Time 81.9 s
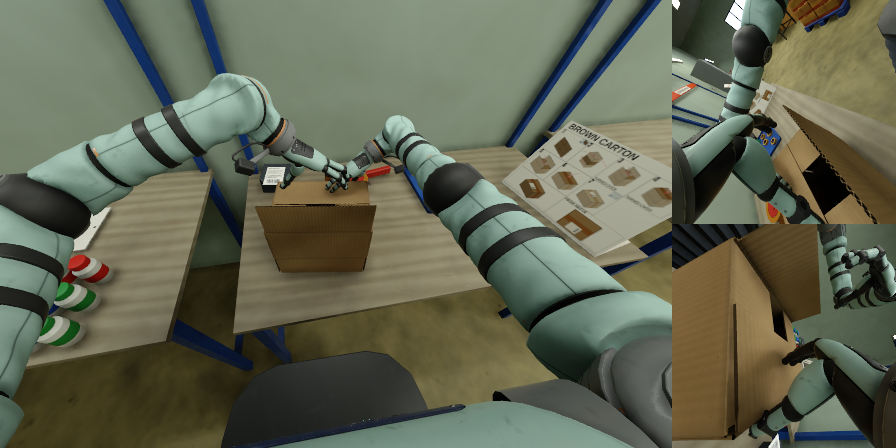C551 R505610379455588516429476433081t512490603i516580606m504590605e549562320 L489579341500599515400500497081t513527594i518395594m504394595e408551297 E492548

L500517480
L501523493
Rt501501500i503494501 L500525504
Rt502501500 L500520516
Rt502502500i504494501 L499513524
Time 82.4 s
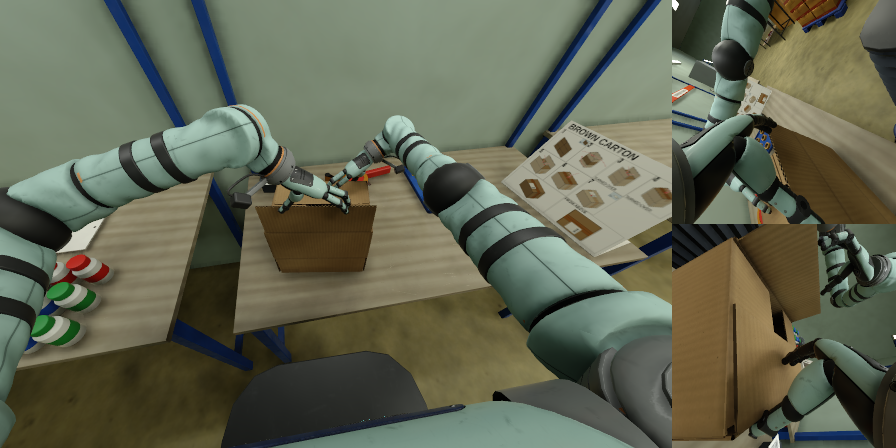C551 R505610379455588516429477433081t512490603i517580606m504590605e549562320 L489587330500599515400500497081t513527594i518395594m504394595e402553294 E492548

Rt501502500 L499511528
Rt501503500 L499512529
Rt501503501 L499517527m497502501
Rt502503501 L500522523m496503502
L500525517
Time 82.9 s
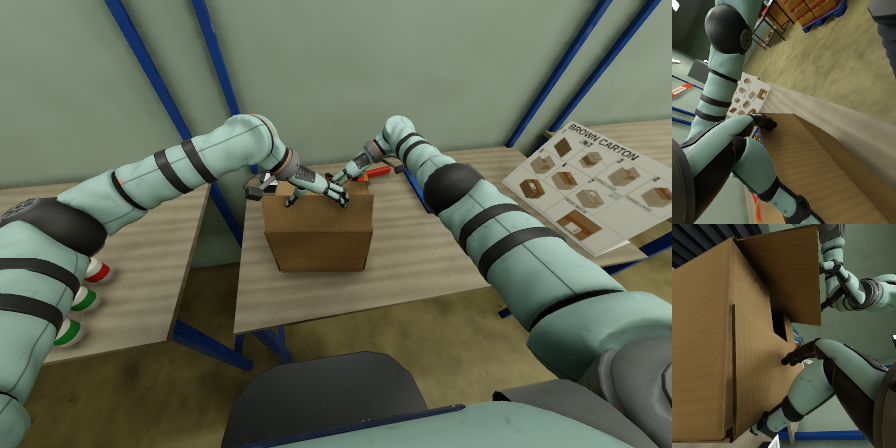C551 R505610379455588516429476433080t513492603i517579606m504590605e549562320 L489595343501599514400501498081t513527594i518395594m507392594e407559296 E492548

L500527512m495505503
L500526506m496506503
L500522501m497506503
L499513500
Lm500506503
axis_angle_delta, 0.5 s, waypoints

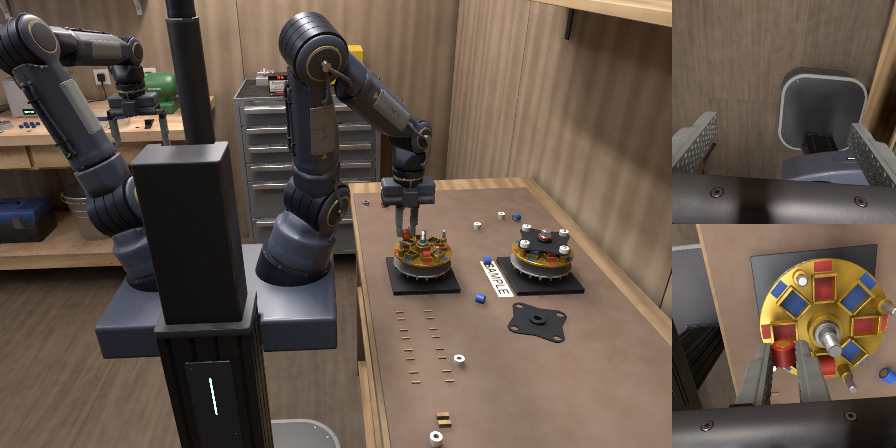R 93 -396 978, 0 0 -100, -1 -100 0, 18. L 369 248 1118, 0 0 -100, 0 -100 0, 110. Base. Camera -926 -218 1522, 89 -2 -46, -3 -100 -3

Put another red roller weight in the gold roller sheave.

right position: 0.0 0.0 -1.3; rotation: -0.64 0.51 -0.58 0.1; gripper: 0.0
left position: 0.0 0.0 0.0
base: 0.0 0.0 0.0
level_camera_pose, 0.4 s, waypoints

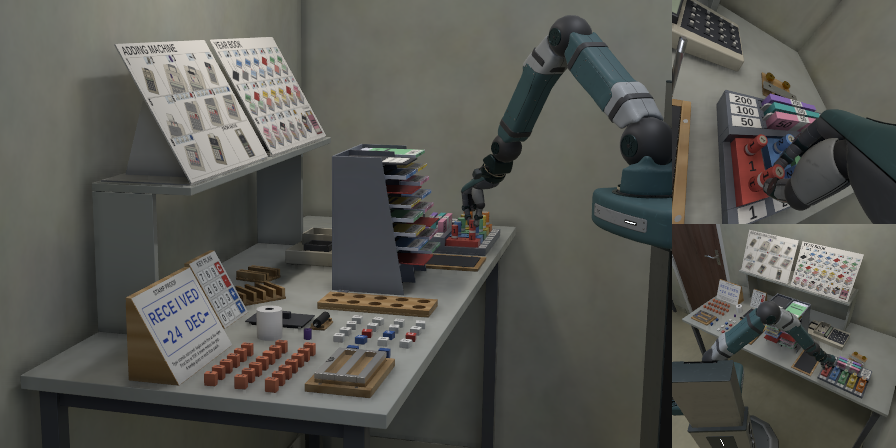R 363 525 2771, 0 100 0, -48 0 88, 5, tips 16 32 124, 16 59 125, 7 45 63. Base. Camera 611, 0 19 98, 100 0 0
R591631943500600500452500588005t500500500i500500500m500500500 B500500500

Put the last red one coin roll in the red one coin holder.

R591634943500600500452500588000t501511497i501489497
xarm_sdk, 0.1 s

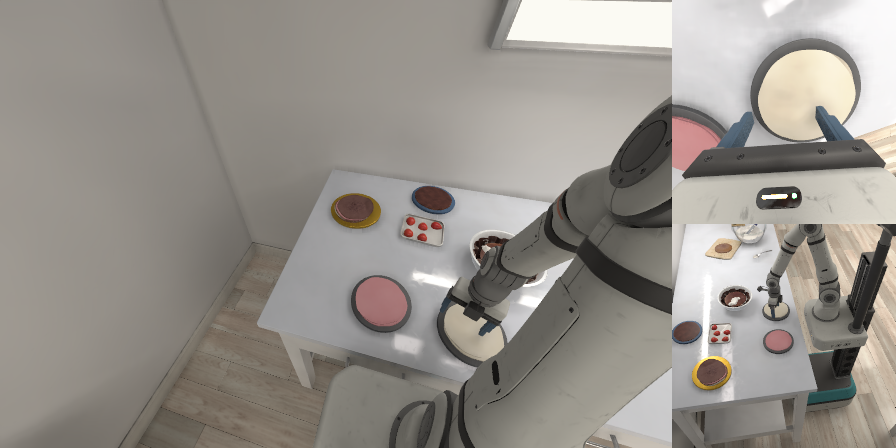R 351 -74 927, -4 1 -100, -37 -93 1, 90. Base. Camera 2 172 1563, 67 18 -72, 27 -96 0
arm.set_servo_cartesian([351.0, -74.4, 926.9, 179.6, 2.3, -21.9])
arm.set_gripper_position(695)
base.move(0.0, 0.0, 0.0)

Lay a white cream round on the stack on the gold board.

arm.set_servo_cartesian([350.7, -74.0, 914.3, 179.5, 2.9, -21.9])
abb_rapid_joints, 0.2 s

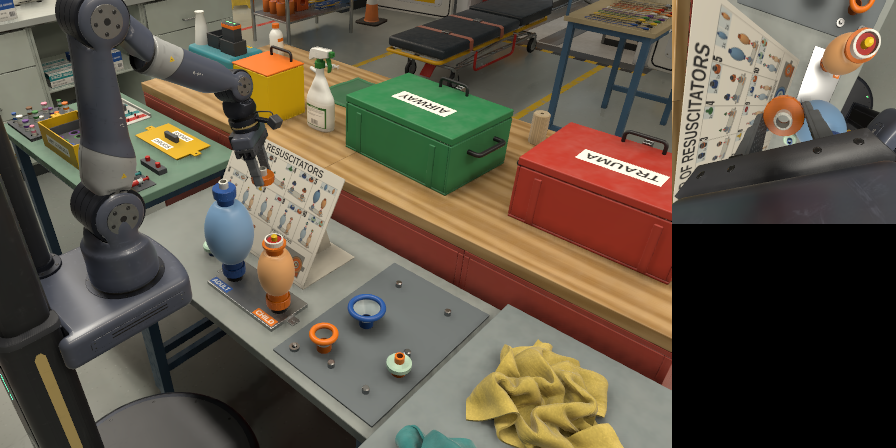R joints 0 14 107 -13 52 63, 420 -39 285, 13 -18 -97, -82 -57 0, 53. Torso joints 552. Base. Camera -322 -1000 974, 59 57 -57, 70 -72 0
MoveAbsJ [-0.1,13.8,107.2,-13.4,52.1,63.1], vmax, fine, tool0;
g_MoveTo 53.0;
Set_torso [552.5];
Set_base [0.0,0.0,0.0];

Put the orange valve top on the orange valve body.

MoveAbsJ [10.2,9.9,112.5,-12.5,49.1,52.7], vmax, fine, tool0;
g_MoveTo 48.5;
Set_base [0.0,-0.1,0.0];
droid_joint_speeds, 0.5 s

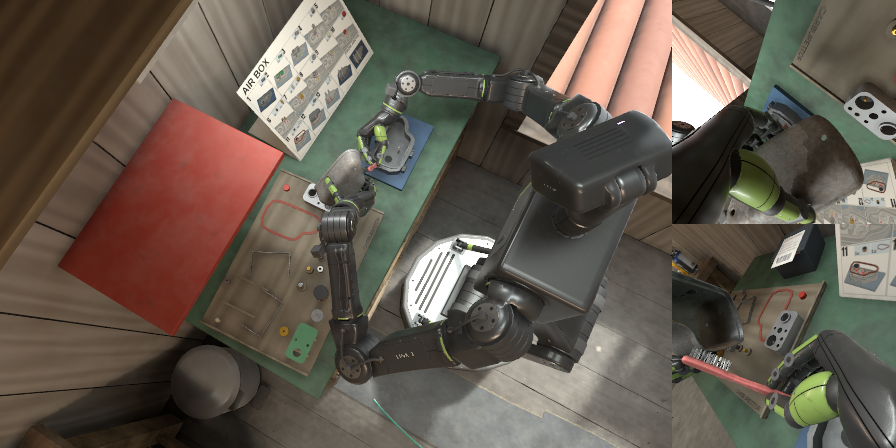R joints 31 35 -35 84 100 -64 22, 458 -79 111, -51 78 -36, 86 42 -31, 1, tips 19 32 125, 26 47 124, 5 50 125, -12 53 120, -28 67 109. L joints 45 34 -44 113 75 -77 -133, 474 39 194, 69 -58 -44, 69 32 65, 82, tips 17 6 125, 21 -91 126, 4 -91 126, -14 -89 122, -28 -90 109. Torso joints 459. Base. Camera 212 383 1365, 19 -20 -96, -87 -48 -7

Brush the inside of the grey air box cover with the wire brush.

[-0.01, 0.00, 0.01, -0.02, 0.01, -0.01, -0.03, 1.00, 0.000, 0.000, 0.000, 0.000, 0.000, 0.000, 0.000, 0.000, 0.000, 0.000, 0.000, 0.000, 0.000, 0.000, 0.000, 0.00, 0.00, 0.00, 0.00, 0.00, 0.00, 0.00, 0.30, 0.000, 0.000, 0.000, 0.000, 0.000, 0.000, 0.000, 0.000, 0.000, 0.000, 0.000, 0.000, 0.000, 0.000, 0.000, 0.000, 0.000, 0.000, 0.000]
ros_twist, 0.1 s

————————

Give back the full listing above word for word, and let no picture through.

Time 81.9 s
C551 R505610379455588516429476433081t512490603i516580606m504590605e549562320 L489579341500599515400500497081t513527594i518395594m504394595e408551297 E492548

L500517480
L501523493
Rt501501500i503494501 L500525504
Rt502501500 L500520516
Rt502502500i504494501 L499513524
Time 82.4 s
C551 R505610379455588516429477433081t512490603i517580606m504590605e549562320 L489587330500599515400500497081t513527594i518395594m504394595e402553294 E492548

Rt501502500 L499511528
Rt501503500 L499512529
Rt501503501 L499517527m497502501
Rt502503501 L500522523m496503502
L500525517
Time 82.9 s
C551 R505610379455588516429476433080t513492603i517579606m504590605e549562320 L489595343501599514400501498081t513527594i518395594m507392594e407559296 E492548

L500527512m495505503
L500526506m496506503
L500522501m497506503
L499513500
Lm500506503
axis_angle_delta, 0.5 s, waypoints

R 93 -396 978, 0 0 -100, -1 -100 0, 18. L 369 248 1118, 0 0 -100, 0 -100 0, 110. Base. Camera -926 -218 1522, 89 -2 -46, -3 -100 -3

Put another red roller weight in the gold roller sheave.

right position: 0.0 0.0 -1.3; rotation: -0.64 0.51 -0.58 0.1; gripper: 0.0
left position: 0.0 0.0 0.0
base: 0.0 0.0 0.0
level_camera_pose, 0.4 s, waypoints

R 363 525 2771, 0 100 0, -48 0 88, 5, tips 16 32 124, 16 59 125, 7 45 63. Base. Camera 611, 0 19 98, 100 0 0
R591631943500600500452500588005t500500500i500500500m500500500 B500500500

Put the last red one coin roll in the red one coin holder.

R591634943500600500452500588000t501511497i501489497
xarm_sdk, 0.1 s

R 351 -74 927, -4 1 -100, -37 -93 1, 90. Base. Camera 2 172 1563, 67 18 -72, 27 -96 0
arm.set_servo_cartesian([351.0, -74.4, 926.9, 179.6, 2.3, -21.9])
arm.set_gripper_position(695)
base.move(0.0, 0.0, 0.0)

Lay a white cream round on the stack on the gold board.

arm.set_servo_cartesian([350.7, -74.0, 914.3, 179.5, 2.9, -21.9])
abb_rapid_joints, 0.2 s

R joints 0 14 107 -13 52 63, 420 -39 285, 13 -18 -97, -82 -57 0, 53. Torso joints 552. Base. Camera -322 -1000 974, 59 57 -57, 70 -72 0
MoveAbsJ [-0.1,13.8,107.2,-13.4,52.1,63.1], vmax, fine, tool0;
g_MoveTo 53.0;
Set_torso [552.5];
Set_base [0.0,0.0,0.0];

Put the orange valve top on the orange valve body.

MoveAbsJ [10.2,9.9,112.5,-12.5,49.1,52.7], vmax, fine, tool0;
g_MoveTo 48.5;
Set_base [0.0,-0.1,0.0];
droid_joint_speeds, 0.5 s

R joints 31 35 -35 84 100 -64 22, 458 -79 111, -51 78 -36, 86 42 -31, 1, tips 19 32 125, 26 47 124, 5 50 125, -12 53 120, -28 67 109. L joints 45 34 -44 113 75 -77 -133, 474 39 194, 69 -58 -44, 69 32 65, 82, tips 17 6 125, 21 -91 126, 4 -91 126, -14 -89 122, -28 -90 109. Torso joints 459. Base. Camera 212 383 1365, 19 -20 -96, -87 -48 -7

Brush the inside of the grey air box cover with the wire brush.

[-0.01, 0.00, 0.01, -0.02, 0.01, -0.01, -0.03, 1.00, 0.000, 0.000, 0.000, 0.000, 0.000, 0.000, 0.000, 0.000, 0.000, 0.000, 0.000, 0.000, 0.000, 0.000, 0.000, 0.00, 0.00, 0.00, 0.00, 0.00, 0.00, 0.00, 0.30, 0.000, 0.000, 0.000, 0.000, 0.000, 0.000, 0.000, 0.000, 0.000, 0.000, 0.000, 0.000, 0.000, 0.000, 0.000, 0.000, 0.000, 0.000, 0.000]
ros_twist, 0.1 s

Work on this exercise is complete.